As you'll have noticed by now, the attempts to reform the High Court are a recurring theme on this blog (click on the label `Israeli Democracy` and you'll see the entire string). Last week I devoted one post to the way Haaretz is participating in the discussion. This morning saw an interesting development in that sub-plot.
Amos Schocken is the grandson of Zalman Schocken. Zalman was a very wealthy German Jew, an owner of department stores and other enterprises. In 1913, for example, he founded the Schocken publishing house so as to enable Germany's Jews, who were losing their command of Yiddish and certainly Hebrew, to be able to read important Jewish books in German. In 1934 he moved to Mandatory Palestine, well before most German Jews realized they had to get out. In 1939 he purchased the small, and not very important newspaper `Haaretz` as a wedding present for his son, Gershom.

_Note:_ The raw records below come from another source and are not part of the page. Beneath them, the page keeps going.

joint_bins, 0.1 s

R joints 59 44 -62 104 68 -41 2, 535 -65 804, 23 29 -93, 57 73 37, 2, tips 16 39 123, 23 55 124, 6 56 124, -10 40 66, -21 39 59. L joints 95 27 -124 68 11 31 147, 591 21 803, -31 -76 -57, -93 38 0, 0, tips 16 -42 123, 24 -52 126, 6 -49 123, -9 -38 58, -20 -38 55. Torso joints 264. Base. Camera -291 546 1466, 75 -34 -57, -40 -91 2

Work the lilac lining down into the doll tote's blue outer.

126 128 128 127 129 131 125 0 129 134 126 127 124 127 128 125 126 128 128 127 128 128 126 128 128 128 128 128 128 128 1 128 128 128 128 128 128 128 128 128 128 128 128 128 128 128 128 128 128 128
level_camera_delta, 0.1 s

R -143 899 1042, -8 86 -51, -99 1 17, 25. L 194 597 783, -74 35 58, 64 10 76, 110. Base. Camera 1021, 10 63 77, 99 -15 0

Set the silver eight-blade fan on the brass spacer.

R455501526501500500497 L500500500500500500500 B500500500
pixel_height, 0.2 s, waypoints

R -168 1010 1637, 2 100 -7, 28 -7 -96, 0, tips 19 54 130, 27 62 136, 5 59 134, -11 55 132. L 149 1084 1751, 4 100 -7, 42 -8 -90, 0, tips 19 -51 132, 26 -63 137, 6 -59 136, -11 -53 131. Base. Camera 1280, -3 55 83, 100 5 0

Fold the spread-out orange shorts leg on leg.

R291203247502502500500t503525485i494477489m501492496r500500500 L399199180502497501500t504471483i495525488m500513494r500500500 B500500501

Amos Schocken is the son of Gershom Schocken, who published and edited Haaretz from 1939 until his death in 1990. At one time, back in the 1950s, he was a member of the Knesset representing the Progressive Party (which disappeared long long ago...).
Upon his father's death, Amos became the publisher of Haaretz. As far as I can tell, this is a hi-falutin word for `owner`. Unlike his father, he chose not also to be the editor in chief, but late in 2004 he demonstrated to us all that not being the top editor doesn't mean not being in charge, when he forced out Hanoch Marmari, the editor apparently chosen by his father. The paper's line throughout the 2nd Intifada had been far to left of mainstream, so much so that a number of prominent figures had publicly announced the cancellation of their subscriptions- and eventually Marmari had enough, and left. Amos remained steadfast. Perhaps this was admirable, it certainly didn't make him popular - and it told us something quite fundamental about Haaretz.

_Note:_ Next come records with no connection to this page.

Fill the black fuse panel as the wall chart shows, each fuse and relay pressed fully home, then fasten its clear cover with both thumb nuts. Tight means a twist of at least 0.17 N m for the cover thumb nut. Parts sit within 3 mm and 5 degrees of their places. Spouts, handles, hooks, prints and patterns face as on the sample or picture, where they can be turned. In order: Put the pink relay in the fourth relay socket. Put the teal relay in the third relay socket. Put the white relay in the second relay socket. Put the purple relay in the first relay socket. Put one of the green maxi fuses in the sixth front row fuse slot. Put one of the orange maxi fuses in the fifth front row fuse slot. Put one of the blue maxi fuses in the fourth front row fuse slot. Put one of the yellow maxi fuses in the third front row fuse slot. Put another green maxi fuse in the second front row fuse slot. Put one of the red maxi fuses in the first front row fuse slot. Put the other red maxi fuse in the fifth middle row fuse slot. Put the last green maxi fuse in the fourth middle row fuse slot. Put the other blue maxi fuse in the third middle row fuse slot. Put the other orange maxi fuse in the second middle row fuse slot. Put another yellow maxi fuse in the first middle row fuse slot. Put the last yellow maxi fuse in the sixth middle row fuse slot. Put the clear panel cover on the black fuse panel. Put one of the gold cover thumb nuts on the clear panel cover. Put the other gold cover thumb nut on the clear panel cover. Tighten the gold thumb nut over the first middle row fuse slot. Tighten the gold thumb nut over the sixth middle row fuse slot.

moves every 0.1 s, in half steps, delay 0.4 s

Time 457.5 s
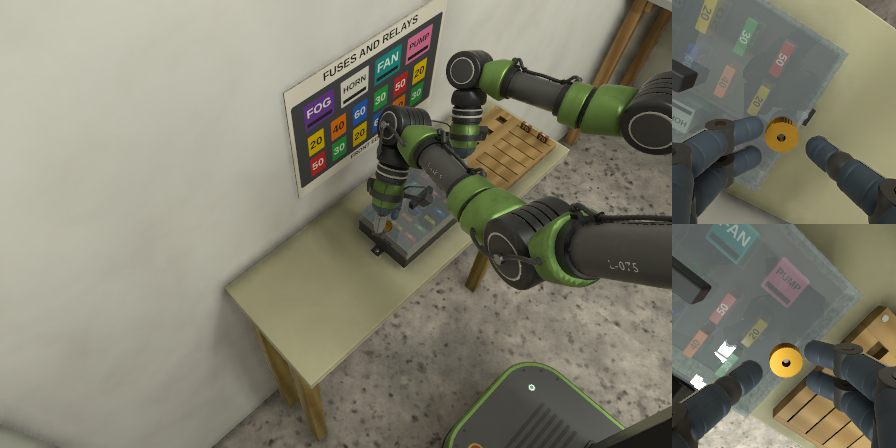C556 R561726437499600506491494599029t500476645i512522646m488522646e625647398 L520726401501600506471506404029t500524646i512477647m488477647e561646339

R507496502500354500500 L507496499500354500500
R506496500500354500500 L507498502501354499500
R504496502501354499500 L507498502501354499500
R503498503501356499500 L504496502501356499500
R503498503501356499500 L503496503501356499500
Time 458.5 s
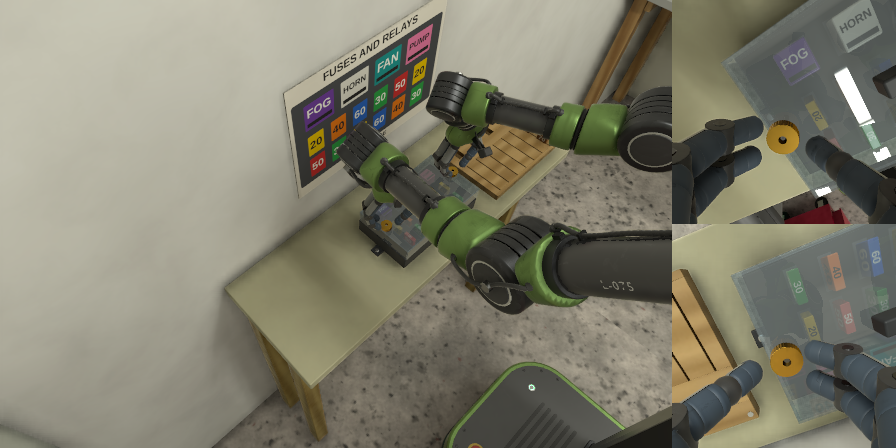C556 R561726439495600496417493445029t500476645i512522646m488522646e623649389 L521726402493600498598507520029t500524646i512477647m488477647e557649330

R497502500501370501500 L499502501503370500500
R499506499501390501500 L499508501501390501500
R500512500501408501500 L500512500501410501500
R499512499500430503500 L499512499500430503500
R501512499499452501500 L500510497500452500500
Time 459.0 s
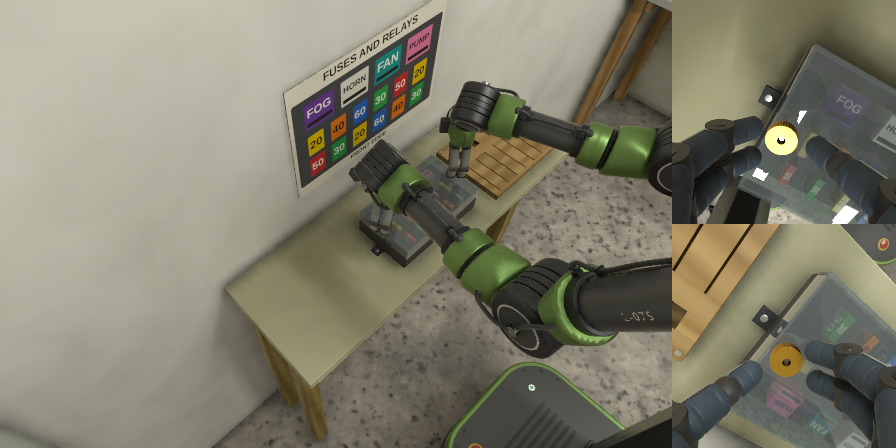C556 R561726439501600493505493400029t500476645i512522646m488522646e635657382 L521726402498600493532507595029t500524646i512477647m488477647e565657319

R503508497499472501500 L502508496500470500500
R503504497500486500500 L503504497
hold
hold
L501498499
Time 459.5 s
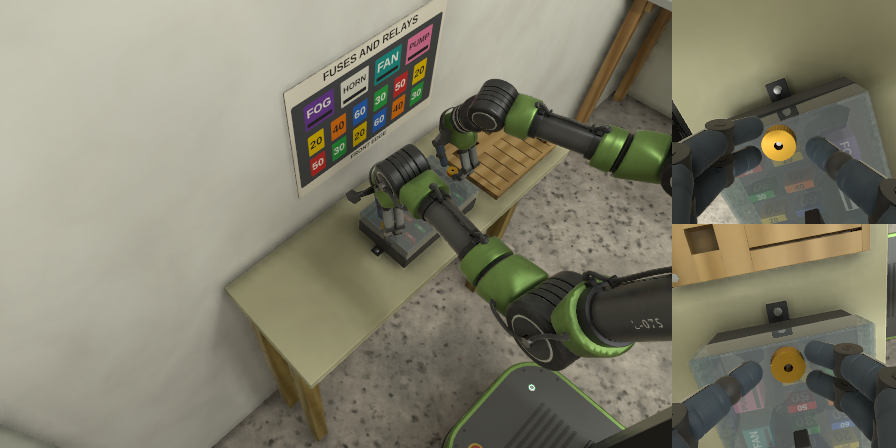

All of this is background to clarify today's move. Following the airing of Shlomo Avineri's pro-reform position last week (see that link above), Amos obviously felt that his people at the paper weren't succeeding well enough, so he himself joined the fray. Essentially, this is the heaviest gun the paper has, and his article not only takes a position in the on-going public conversation: it defines, with crystal clarity, what the position of Haaretz is.

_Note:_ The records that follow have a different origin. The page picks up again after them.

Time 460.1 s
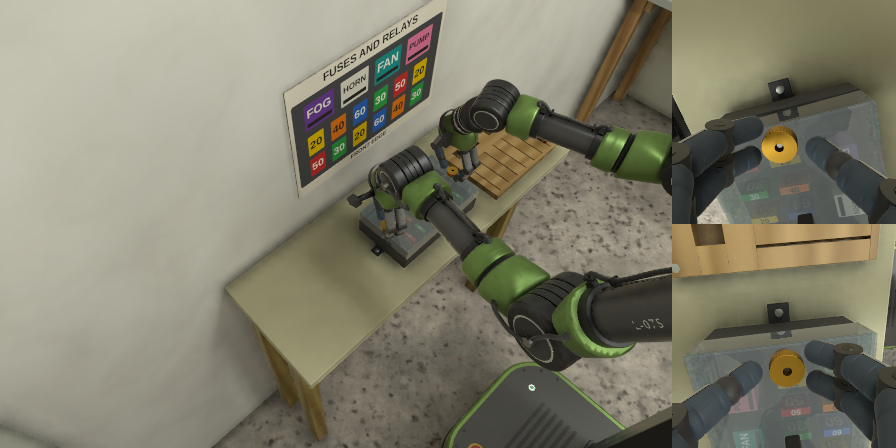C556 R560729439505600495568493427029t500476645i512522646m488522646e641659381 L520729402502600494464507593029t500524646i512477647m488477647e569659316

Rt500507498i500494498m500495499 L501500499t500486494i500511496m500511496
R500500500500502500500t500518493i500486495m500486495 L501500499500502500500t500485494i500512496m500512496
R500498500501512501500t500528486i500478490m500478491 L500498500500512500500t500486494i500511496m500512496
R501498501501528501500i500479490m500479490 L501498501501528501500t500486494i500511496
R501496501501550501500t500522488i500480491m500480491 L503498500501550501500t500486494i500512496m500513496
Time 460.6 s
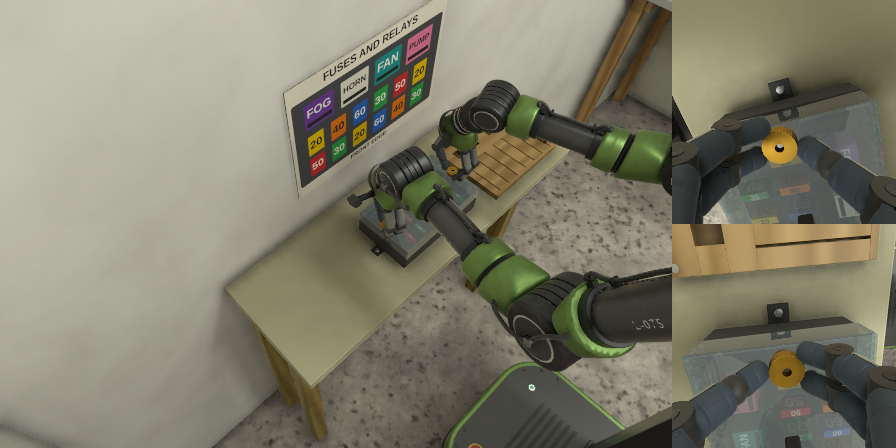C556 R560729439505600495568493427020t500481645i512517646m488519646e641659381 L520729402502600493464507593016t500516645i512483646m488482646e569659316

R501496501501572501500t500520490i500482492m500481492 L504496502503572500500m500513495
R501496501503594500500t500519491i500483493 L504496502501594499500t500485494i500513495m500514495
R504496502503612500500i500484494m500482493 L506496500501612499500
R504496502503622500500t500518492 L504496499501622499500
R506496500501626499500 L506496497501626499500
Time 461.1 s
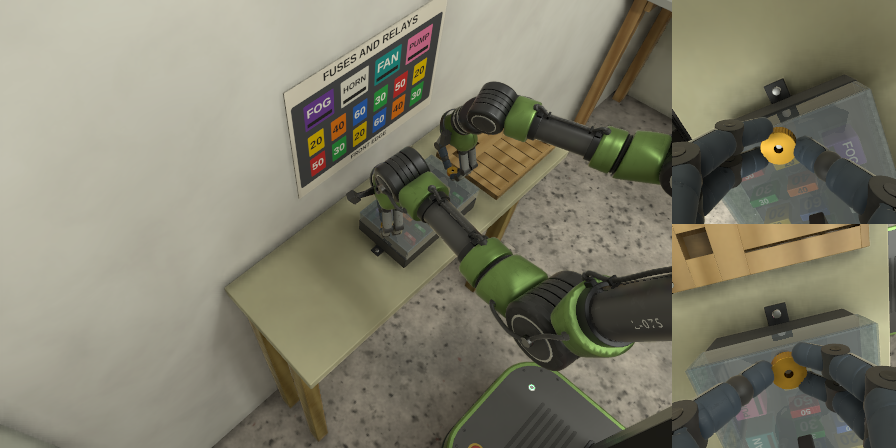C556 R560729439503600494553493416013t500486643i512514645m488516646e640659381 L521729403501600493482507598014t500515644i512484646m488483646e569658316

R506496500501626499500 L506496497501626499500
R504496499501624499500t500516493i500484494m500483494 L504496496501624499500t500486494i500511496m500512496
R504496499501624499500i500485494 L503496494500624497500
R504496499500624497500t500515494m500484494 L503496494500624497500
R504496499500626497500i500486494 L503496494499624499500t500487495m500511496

I remain, as before, an agnostic ignoramus regarding the proposed constitutional changes themselves. However, I am on the side of those saying that the thought itself, of redefining the positioning of the courts, is not only not heresy, it's actually rather plausible. Schocken's article this morning only reinforces this, because the essence of his thesis is that things have been just fine so for, therefore woe to us if we allow them to be changed. But that is precisely the starting point of the entire discussion: that too many people think that the present situation is actually quite problematic.